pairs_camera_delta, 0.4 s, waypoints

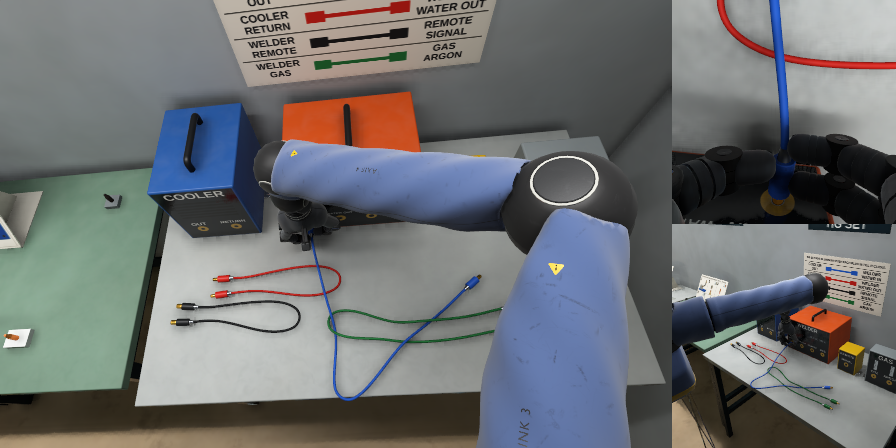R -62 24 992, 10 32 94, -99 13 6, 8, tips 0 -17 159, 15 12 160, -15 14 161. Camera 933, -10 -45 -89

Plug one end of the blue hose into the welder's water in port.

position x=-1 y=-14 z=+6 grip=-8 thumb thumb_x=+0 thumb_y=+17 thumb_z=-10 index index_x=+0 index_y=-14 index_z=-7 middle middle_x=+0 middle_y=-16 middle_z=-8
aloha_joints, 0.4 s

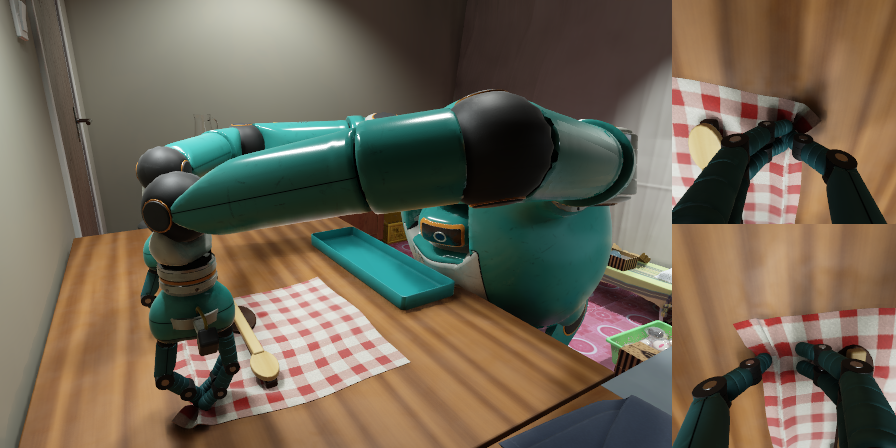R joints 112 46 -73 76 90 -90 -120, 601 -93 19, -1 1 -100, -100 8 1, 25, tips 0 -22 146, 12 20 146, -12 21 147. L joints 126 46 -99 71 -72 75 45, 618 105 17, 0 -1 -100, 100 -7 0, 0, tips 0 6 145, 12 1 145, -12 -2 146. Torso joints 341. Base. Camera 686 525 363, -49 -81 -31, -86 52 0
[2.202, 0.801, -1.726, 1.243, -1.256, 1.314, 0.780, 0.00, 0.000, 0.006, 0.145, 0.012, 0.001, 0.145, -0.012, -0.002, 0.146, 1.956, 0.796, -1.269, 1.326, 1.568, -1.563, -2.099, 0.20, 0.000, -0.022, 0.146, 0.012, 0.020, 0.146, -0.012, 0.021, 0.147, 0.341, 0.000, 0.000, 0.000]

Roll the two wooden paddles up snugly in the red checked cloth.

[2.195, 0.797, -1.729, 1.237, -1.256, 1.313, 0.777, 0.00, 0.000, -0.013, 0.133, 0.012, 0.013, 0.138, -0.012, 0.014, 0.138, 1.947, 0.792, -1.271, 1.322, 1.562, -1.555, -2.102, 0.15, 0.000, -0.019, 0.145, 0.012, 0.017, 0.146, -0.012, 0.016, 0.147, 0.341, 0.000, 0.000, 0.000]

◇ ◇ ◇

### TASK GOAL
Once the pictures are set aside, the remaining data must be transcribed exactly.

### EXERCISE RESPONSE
pairs_camera_delta, 0.4 s, waypoints

R -62 24 992, 10 32 94, -99 13 6, 8, tips 0 -17 159, 15 12 160, -15 14 161. Camera 933, -10 -45 -89

Plug one end of the blue hose into the welder's water in port.

position x=-1 y=-14 z=+6 grip=-8 thumb thumb_x=+0 thumb_y=+17 thumb_z=-10 index index_x=+0 index_y=-14 index_z=-7 middle middle_x=+0 middle_y=-16 middle_z=-8
aloha_joints, 0.4 s

R joints 112 46 -73 76 90 -90 -120, 601 -93 19, -1 1 -100, -100 8 1, 25, tips 0 -22 146, 12 20 146, -12 21 147. L joints 126 46 -99 71 -72 75 45, 618 105 17, 0 -1 -100, 100 -7 0, 0, tips 0 6 145, 12 1 145, -12 -2 146. Torso joints 341. Base. Camera 686 525 363, -49 -81 -31, -86 52 0
[2.202, 0.801, -1.726, 1.243, -1.256, 1.314, 0.780, 0.00, 0.000, 0.006, 0.145, 0.012, 0.001, 0.145, -0.012, -0.002, 0.146, 1.956, 0.796, -1.269, 1.326, 1.568, -1.563, -2.099, 0.20, 0.000, -0.022, 0.146, 0.012, 0.020, 0.146, -0.012, 0.021, 0.147, 0.341, 0.000, 0.000, 0.000]

Roll the two wooden paddles up snugly in the red checked cloth.

[2.195, 0.797, -1.729, 1.237, -1.256, 1.313, 0.777, 0.00, 0.000, -0.013, 0.133, 0.012, 0.013, 0.138, -0.012, 0.014, 0.138, 1.947, 0.792, -1.271, 1.322, 1.562, -1.555, -2.102, 0.15, 0.000, -0.019, 0.145, 0.012, 0.017, 0.146, -0.012, 0.016, 0.147, 0.341, 0.000, 0.000, 0.000]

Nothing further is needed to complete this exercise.